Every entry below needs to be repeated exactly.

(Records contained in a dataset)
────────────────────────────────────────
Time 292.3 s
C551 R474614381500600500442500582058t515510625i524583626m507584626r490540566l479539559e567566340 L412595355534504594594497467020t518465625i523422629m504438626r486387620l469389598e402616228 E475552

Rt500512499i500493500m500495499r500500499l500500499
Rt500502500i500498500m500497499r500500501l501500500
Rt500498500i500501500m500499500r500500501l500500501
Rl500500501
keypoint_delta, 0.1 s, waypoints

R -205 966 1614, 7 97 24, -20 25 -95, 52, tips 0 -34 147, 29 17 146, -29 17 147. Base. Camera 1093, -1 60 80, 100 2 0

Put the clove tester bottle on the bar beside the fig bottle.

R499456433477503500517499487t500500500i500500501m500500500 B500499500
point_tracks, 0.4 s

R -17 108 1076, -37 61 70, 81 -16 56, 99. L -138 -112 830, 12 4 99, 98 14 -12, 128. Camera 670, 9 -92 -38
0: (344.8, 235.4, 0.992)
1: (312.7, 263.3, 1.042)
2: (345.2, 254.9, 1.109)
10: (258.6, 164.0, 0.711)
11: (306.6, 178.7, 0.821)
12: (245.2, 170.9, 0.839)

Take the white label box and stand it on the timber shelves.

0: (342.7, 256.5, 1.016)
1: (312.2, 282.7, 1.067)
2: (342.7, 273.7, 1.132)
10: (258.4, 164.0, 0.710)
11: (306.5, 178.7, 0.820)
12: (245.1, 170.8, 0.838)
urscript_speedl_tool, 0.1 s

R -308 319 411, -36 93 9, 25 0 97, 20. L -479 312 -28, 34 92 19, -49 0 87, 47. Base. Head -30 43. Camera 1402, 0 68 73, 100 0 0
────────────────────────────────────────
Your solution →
Time 292.3 s
C551 R474614381500600500442500582058t515510625i524583626m507584626r490540566l479539559e567566340 L412595355534504594594497467020t518465625i523422629m504438626r486387620l469389598e402616228 E475552

Rt500512499i500493500m500495499r500500499l500500499
Rt500502500i500498500m500497499r500500501l501500500
Rt500498500i500501500m500499500r500500501l500500501
Rl500500501
keypoint_delta, 0.1 s, waypoints

R -205 966 1614, 7 97 24, -20 25 -95, 52, tips 0 -34 147, 29 17 146, -29 17 147. Base. Camera 1093, -1 60 80, 100 2 0

Put the clove tester bottle on the bar beside the fig bottle.

R499456433477503500517499487t500500500i500500501m500500500 B500499500
point_tracks, 0.4 s

R -17 108 1076, -37 61 70, 81 -16 56, 99. L -138 -112 830, 12 4 99, 98 14 -12, 128. Camera 670, 9 -92 -38
0: (344.8, 235.4, 0.992)
1: (312.7, 263.3, 1.042)
2: (345.2, 254.9, 1.109)
10: (258.6, 164.0, 0.711)
11: (306.6, 178.7, 0.821)
12: (245.2, 170.9, 0.839)

Take the white label box and stand it on the timber shelves.

0: (342.7, 256.5, 1.016)
1: (312.2, 282.7, 1.067)
2: (342.7, 273.7, 1.132)
10: (258.4, 164.0, 0.710)
11: (306.5, 178.7, 0.820)
12: (245.1, 170.8, 0.838)
urscript_speedl_tool, 0.1 s

R -308 319 411, -36 93 9, 25 0 97, 20. L -479 312 -28, 34 92 19, -49 0 87, 47. Base. Head -30 43. Camera 1402, 0 68 73, 100 0 0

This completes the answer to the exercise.